279. SOUP OF GRATINATED CRUSTS A LA JARDINIERE.
FOR a dinner of sixteen covers, order a dozen small rolls to be made of the size and shape of an egg; rasp them, and take the crumb out carefully without disturbing the shape of the rolls. When the crumb is taken out, put the rolls or hollow crusts on a baking-sheet in the oven, for the purpose of making them crisp, as well as to give them a light brown colour.

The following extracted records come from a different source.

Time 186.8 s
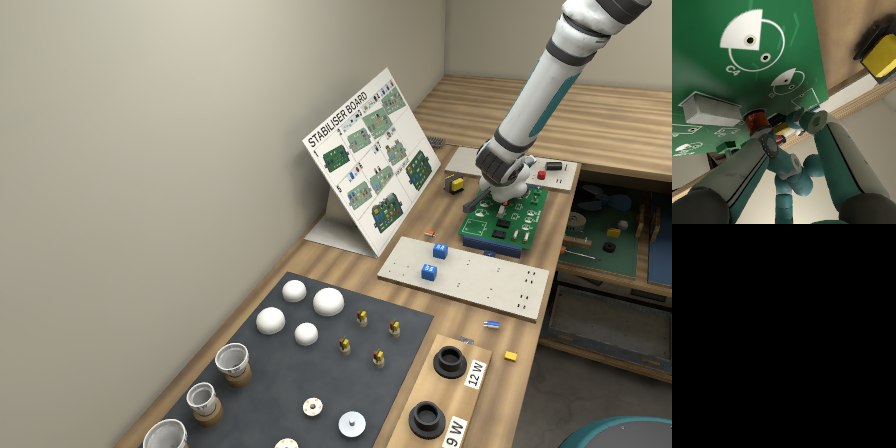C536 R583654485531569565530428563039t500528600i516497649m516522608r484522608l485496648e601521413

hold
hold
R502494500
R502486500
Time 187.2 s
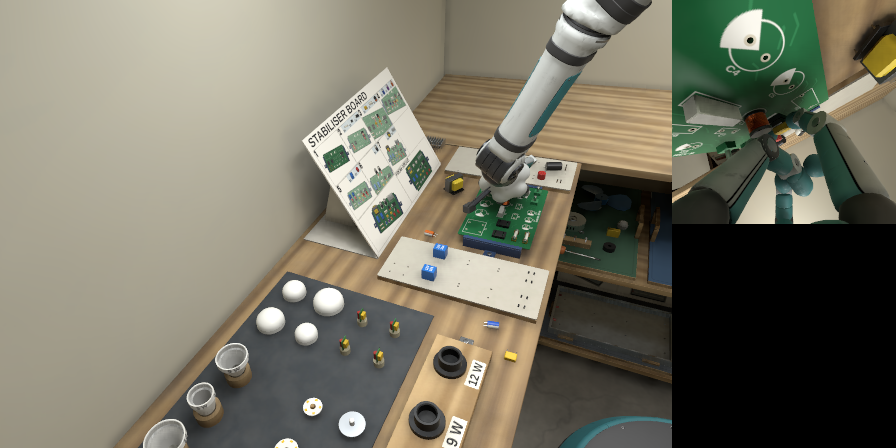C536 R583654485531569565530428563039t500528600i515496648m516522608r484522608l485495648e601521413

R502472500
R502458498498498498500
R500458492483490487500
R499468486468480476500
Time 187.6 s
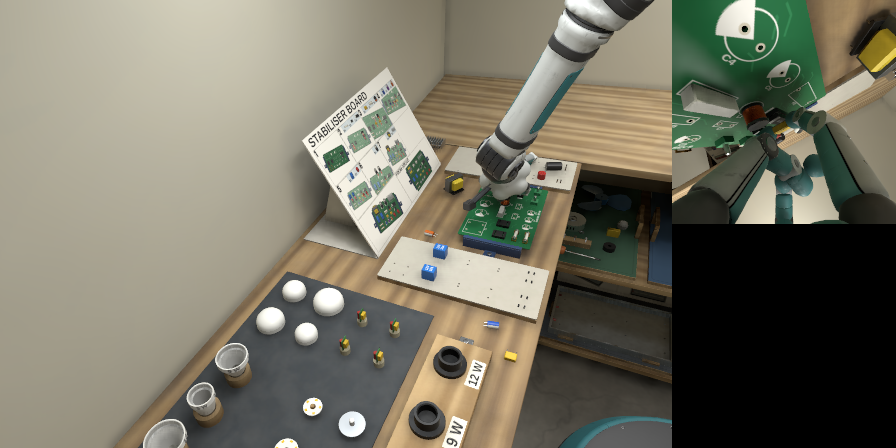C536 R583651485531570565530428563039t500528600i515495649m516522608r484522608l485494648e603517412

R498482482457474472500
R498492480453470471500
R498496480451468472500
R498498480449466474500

An hour before dinner, put the crusts thus prepared into a deep silver dish, and pour over them a sufficient quantity of consommé of fowl to cover them. Place the dish containing the crusts on a trevet over a stove-fire of moderate heat, and there allow the crusts to be-come gratinatéd, that is to say, to acquire, by means of boiling down, a concentration of flavour, and that appearance of crispness which is as alluring to the eye as it is savoury to the palate. When the consommé is perfectly absorbed by the crusts, put them in the oven in order to increase their crispness, but be extremely careful that they do not burn. Just before sending to table, pour on to the crusts thus prepared a jardinière, composed of small pipe-like pieces of carrots, turnips, celery, leeks, a few small button onions, green-peas, French beans, asparagus-heads, and also a few flowerets of white cauliflower. Only a small quantity of consommé should be put with the crusts and Jardinière*, as it is usual to serve up a tureen of clear consommé separately from which the crusts are served; a small ladleful of the gratinatéd crusts, &c., should be first put into the soup-plate, and some of the consommé added afterwards.